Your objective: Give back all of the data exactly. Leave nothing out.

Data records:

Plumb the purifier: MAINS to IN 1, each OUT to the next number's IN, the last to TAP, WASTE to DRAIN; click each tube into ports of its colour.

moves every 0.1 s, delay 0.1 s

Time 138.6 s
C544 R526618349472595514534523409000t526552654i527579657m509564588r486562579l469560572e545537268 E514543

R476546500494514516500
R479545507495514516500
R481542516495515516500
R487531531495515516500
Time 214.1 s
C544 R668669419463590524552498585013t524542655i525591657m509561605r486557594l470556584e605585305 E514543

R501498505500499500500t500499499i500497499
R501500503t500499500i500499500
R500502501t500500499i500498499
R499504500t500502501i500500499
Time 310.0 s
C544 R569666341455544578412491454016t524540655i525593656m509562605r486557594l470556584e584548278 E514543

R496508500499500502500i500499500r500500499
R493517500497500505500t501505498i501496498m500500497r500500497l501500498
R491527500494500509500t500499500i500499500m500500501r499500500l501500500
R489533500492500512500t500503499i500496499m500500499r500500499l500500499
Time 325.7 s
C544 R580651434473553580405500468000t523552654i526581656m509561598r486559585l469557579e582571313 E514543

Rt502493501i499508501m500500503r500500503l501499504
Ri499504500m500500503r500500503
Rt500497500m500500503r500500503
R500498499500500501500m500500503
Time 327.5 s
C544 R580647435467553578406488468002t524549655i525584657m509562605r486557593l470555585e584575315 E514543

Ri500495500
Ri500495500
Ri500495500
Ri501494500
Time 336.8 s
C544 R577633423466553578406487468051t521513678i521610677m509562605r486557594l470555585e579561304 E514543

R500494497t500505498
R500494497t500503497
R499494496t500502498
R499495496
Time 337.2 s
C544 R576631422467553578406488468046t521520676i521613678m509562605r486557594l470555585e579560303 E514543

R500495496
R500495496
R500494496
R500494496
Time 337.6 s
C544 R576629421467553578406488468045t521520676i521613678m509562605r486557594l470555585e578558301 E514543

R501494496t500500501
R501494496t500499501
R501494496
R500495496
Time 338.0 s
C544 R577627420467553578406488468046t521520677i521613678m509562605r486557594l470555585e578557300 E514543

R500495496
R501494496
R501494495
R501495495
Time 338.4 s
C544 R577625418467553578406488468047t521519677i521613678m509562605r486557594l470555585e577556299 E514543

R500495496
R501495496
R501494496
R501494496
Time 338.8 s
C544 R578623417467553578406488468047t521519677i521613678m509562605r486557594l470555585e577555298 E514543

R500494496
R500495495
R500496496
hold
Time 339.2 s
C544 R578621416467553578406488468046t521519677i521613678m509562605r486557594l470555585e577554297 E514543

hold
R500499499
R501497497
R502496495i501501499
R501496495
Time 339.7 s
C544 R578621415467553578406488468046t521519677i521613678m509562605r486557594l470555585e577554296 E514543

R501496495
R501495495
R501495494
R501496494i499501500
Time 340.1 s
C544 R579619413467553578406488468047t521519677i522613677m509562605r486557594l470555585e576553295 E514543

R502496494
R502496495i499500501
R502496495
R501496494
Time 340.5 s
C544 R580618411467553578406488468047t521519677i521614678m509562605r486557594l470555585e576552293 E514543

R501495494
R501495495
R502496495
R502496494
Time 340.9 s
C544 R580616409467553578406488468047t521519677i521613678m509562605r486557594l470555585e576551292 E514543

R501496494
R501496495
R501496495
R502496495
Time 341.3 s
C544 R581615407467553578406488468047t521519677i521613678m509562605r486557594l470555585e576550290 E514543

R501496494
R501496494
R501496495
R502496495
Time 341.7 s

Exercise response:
Plumb the purifier: MAINS to IN 1, each OUT to the next number's IN, the last to TAP, WASTE to DRAIN; click each tube into ports of its colour.

moves every 0.1 s, delay 0.1 s

Time 138.6 s
C544 R526618349472595514534523409000t526552654i527579657m509564588r486562579l469560572e545537268 E514543

R476546500494514516500
R479545507495514516500
R481542516495515516500
R487531531495515516500
Time 214.1 s
C544 R668669419463590524552498585013t524542655i525591657m509561605r486557594l470556584e605585305 E514543

R501498505500499500500t500499499i500497499
R501500503t500499500i500499500
R500502501t500500499i500498499
R499504500t500502501i500500499
Time 310.0 s
C544 R569666341455544578412491454016t524540655i525593656m509562605r486557594l470556584e584548278 E514543

R496508500499500502500i500499500r500500499
R493517500497500505500t501505498i501496498m500500497r500500497l501500498
R491527500494500509500t500499500i500499500m500500501r499500500l501500500
R489533500492500512500t500503499i500496499m500500499r500500499l500500499
Time 325.7 s
C544 R580651434473553580405500468000t523552654i526581656m509561598r486559585l469557579e582571313 E514543

Rt502493501i499508501m500500503r500500503l501499504
Ri499504500m500500503r500500503
Rt500497500m500500503r500500503
R500498499500500501500m500500503
Time 327.5 s
C544 R580647435467553578406488468002t524549655i525584657m509562605r486557593l470555585e584575315 E514543

Ri500495500
Ri500495500
Ri500495500
Ri501494500
Time 336.8 s
C544 R577633423466553578406487468051t521513678i521610677m509562605r486557594l470555585e579561304 E514543

R500494497t500505498
R500494497t500503497
R499494496t500502498
R499495496
Time 337.2 s
C544 R576631422467553578406488468046t521520676i521613678m509562605r486557594l470555585e579560303 E514543

R500495496
R500495496
R500494496
R500494496
Time 337.6 s
C544 R576629421467553578406488468045t521520676i521613678m509562605r486557594l470555585e578558301 E514543

R501494496t500500501
R501494496t500499501
R501494496
R500495496
Time 338.0 s
C544 R577627420467553578406488468046t521520677i521613678m509562605r486557594l470555585e578557300 E514543

R500495496
R501494496
R501494495
R501495495
Time 338.4 s
C544 R577625418467553578406488468047t521519677i521613678m509562605r486557594l470555585e577556299 E514543

R500495496
R501495496
R501494496
R501494496
Time 338.8 s
C544 R578623417467553578406488468047t521519677i521613678m509562605r486557594l470555585e577555298 E514543

R500494496
R500495495
R500496496
hold
Time 339.2 s
C544 R578621416467553578406488468046t521519677i521613678m509562605r486557594l470555585e577554297 E514543

hold
R500499499
R501497497
R502496495i501501499
R501496495
Time 339.7 s
C544 R578621415467553578406488468046t521519677i521613678m509562605r486557594l470555585e577554296 E514543

R501496495
R501495495
R501495494
R501496494i499501500
Time 340.1 s
C544 R579619413467553578406488468047t521519677i522613677m509562605r486557594l470555585e576553295 E514543

R502496494
R502496495i499500501
R502496495
R501496494
Time 340.5 s
C544 R580618411467553578406488468047t521519677i521614678m509562605r486557594l470555585e576552293 E514543

R501495494
R501495495
R502496495
R502496494
Time 340.9 s
C544 R580616409467553578406488468047t521519677i521613678m509562605r486557594l470555585e576551292 E514543

R501496494
R501496495
R501496495
R502496495
Time 341.3 s
C544 R581615407467553578406488468047t521519677i521613678m509562605r486557594l470555585e576550290 E514543

R501496494
R501496494
R501496495
R502496495
Time 341.7 s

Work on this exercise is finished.